Le combat pour la vie dans la dignité, en harmonie avec l’écologie, est un scénario qui va à l’encontre du capitalisme et du patriarcat.
Selon Yira, « ce sont nous, les femmes, qui historiquement avons résisté dans les campagnes et dans les villes, parce que justement, quand il y a une plus grande violence, ce sont les hommes qui en sont les premiers acteurs. Ce sont nous les femmes qui résistons et qui élaborons des propositions et des articulations dans le feu de la nécessité ».

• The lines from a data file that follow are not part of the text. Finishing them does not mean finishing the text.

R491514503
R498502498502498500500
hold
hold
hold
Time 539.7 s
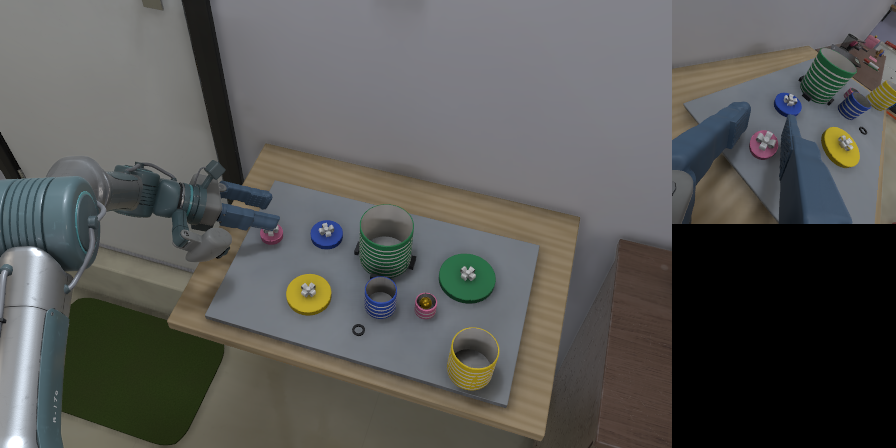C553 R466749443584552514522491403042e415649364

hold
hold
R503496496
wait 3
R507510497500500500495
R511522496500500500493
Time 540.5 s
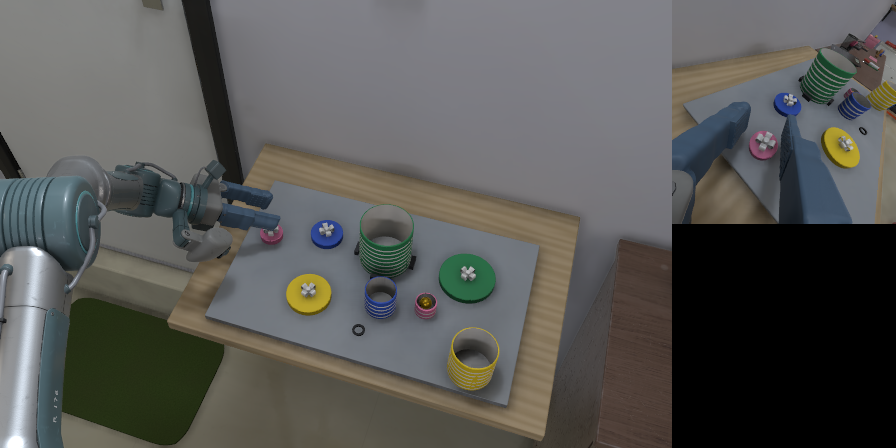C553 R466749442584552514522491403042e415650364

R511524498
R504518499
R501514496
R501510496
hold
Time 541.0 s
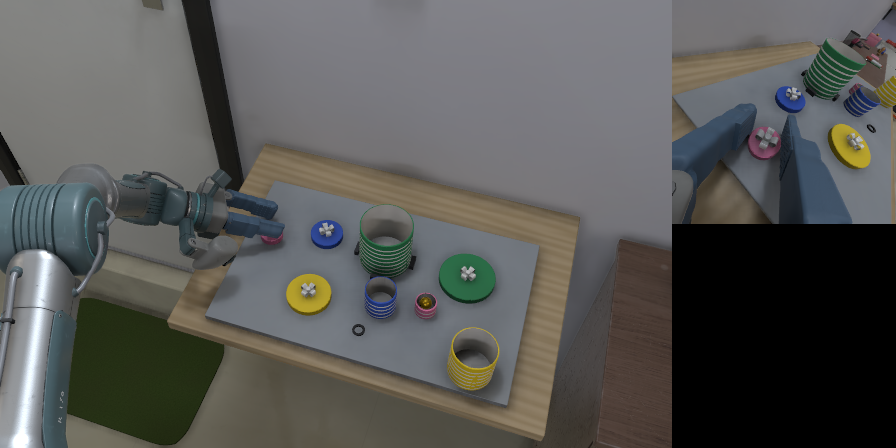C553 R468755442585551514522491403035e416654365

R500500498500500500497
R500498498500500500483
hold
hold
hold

Yiro Urzola est une femme comme des centaines de milliers, capable de fonder et recréer de nouveaux espaces plus solidaires en créant des sororités. Elle nous invite avec sa voix ferme :
« Nous, comme cette femme nouvelle, appelées à ne pas demeurer dans le souvenir de ce que nous avons été au cours de l’histoire ».

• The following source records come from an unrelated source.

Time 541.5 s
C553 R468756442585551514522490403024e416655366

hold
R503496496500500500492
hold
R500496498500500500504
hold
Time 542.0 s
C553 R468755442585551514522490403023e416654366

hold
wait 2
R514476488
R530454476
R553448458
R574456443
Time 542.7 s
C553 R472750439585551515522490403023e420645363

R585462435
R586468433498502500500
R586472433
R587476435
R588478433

Sinon tout le contraire : des femmes qui génèrent des initiatives organiques, idéologiques et avant tout humaines. Des femmes tisserandes.
Traduction par Andrée Boudreau
Photo : Nous espérons que toutes les femmes se joignent aux processus organisationnels pour construire un pays meilleur. Viotá, Cundinamarca. Mars 2018. Photographie par Camilo Raigozo
Notes
[1] Instituto Colombiano de Bienestar Familiar (2009). Tejiendo vínculos, Tejiendo sueños, Tejiendo vida desde la primera infancia. Promoción de la resiliencia familiar. Manual de agentes educativos.

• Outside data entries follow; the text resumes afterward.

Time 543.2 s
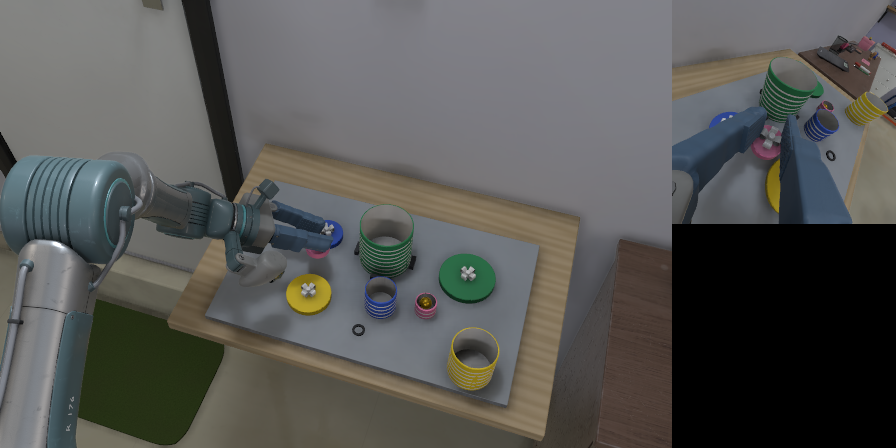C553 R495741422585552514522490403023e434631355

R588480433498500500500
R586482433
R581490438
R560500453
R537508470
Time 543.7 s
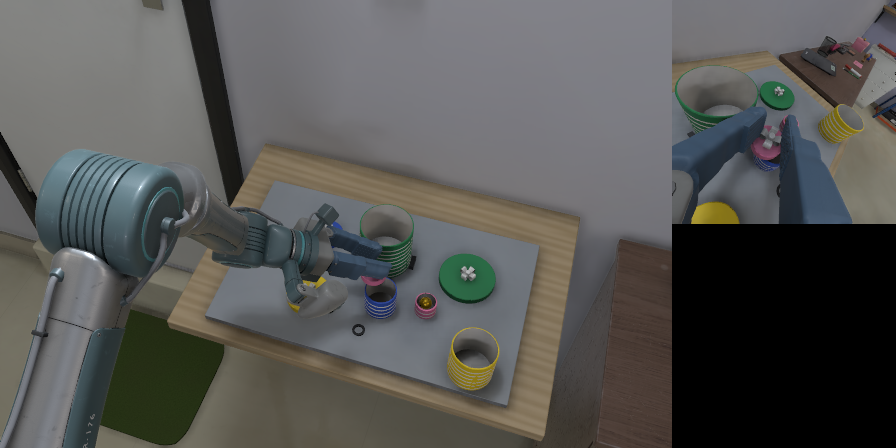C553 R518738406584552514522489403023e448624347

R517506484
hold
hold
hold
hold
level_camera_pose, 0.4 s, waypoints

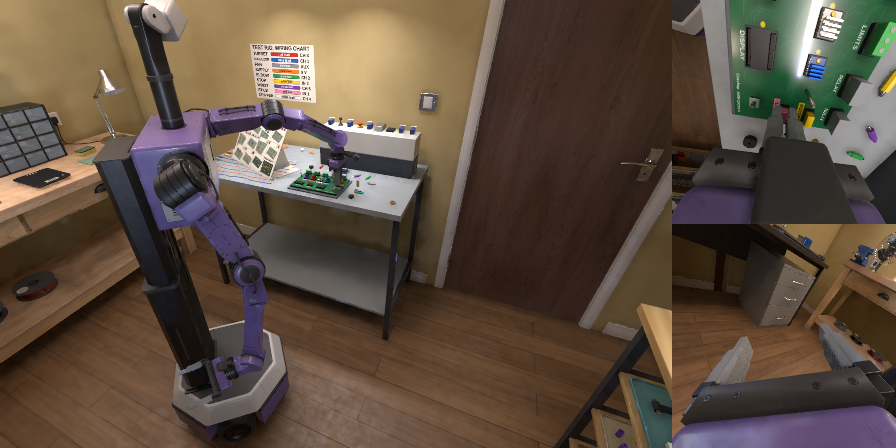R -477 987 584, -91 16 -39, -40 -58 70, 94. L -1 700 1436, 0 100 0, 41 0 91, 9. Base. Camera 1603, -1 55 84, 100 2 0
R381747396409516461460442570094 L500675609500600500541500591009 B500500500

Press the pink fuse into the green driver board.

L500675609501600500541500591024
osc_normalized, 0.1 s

[2] Comité Permanente por la Defensa de los Derechos Humanos (2016). Déclaration écrite, 32e session du Conseil des droits humains des Nations unies, Genève, du 13 juin au 1er juillet, thème 3 de l’ordre du jour, en ligne : http://www.aipazcomun.org/wp-content/uploads/2016/06/CPDDH-Decl-escrit-El-Impacto-de-las-Transnacionales-y-Multinacionales-en-Colombia-sobre-el-MAmbiente-y-DDHH-juni-20161.pdf
[3] Ibid.
[4] Ibid.
[5] Rapporteur Spécial sur les droits humains et l’environnement, John Knox, en ligne : http://www.ohchr.org/SP/Issues/Environment/SREnvironment/Pages/SRenvironmentIndex.aspx
Jessica Ramos G.
Née en 1989 à Bogota en Colombie, Jessica Ramos G. a obtenu un diplôme en sciences sociales à l’Université pédagogique nationale de Colombie et une maîtrise en histoire et philosophie. Elle est militante au sein du Parti communiste colombien. Quelques-uns de ses textes ayant été publiés : la monographie La memoria social y la historia reciente como clave para la reivindicación política de la Unión Patriótica (2013), l’article du même nom dans la revue Páginas de nuestra América (2013) et « No cambiaremos el fusil por una cacerola » (2016) dans le journal Voz la verdad del pueblo.